Лена медленно поднялась, очень аккуратно положив крышку парты.
– Я знаю урок и могу ответить.
– Посмотрели бы мы, что ты знаешь. Только есть задолженники посильнее тебя. А четверть кончается. Сядь, Гумилева.
«Я и вовсе не задолженница, – подумала Лена, с трудом удержавшись, чтобы не передернуть плечами вновь. – У меня пятерка по контрольной работе».
Класс тревожно замер – перо вновь зависло над журналом.
Лена между тем, лизнув огрызок химического карандаша, принялась выводить на обороте Митиной записки.
«Обижаешь биссектрису?!Ох, не там ты ищешь крысу!Чтит Евклида биссектриса.Крыса в школе – директриса!»Повернулась назад не таясь – глаза Розалии слишком заняты выбором жертвы. Но Митя, прочтя записку, не развеселился, а глянул на Лену довольно хмуро. Затем принялся бумажку демонстративно рвать: пополам, на четвертушки, ну и далее.
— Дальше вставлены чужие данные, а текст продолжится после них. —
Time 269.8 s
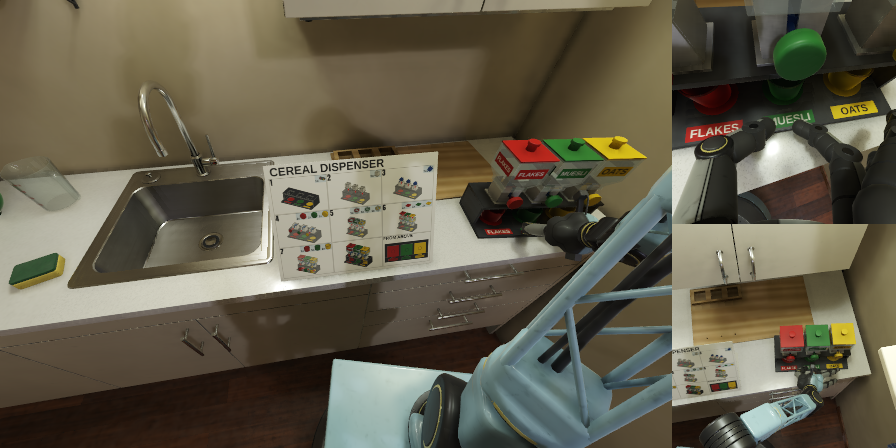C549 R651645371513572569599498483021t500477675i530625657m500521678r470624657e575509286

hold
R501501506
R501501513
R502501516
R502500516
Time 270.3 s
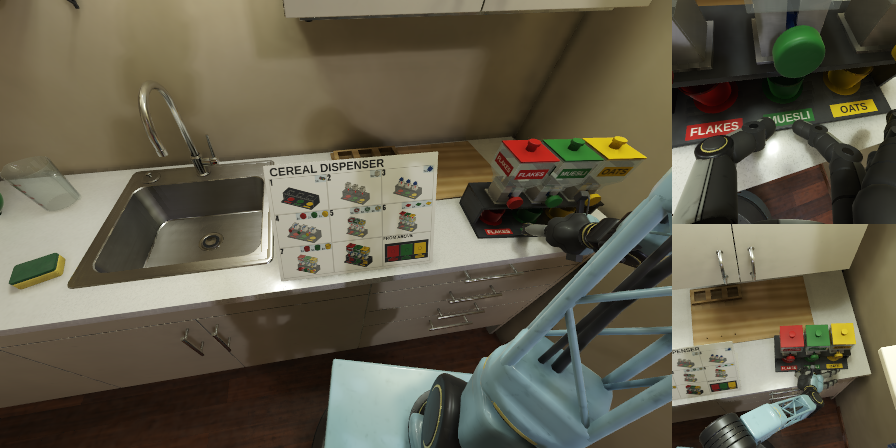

Все ясно: опять скажет на перемене, что Лена «дразнит гусей» и «что было бы, перехвати Розалиха». Вечно он большого из себя строит, а старше-то на два месяца.
Лена, впрочем, не обиделась: Митина строгость была, скорее, уютна, как уютно всякое проявление сердитой мужской заботы. Знала она также, что в случае чего Митя сказал бы, что директрису приплел он.
Нельзя сказать, что класс строго делился на детей в красных галстуках и детей, что приходили без них. Дружила же Лена с Люсей, хотя, похоже, начавшаяся в младших классах дружба в последние месяцы пошла мелкими трещинками. Как фарфор, в который еще можно наливать чай, но каждый раз понимаешь – чашка вот-вот треснет совсем – и тогда тебя ошпарит. Но некую тайную поддержку в друг в друге дети «лишенцы» все же ощущали, скорее бессознательно.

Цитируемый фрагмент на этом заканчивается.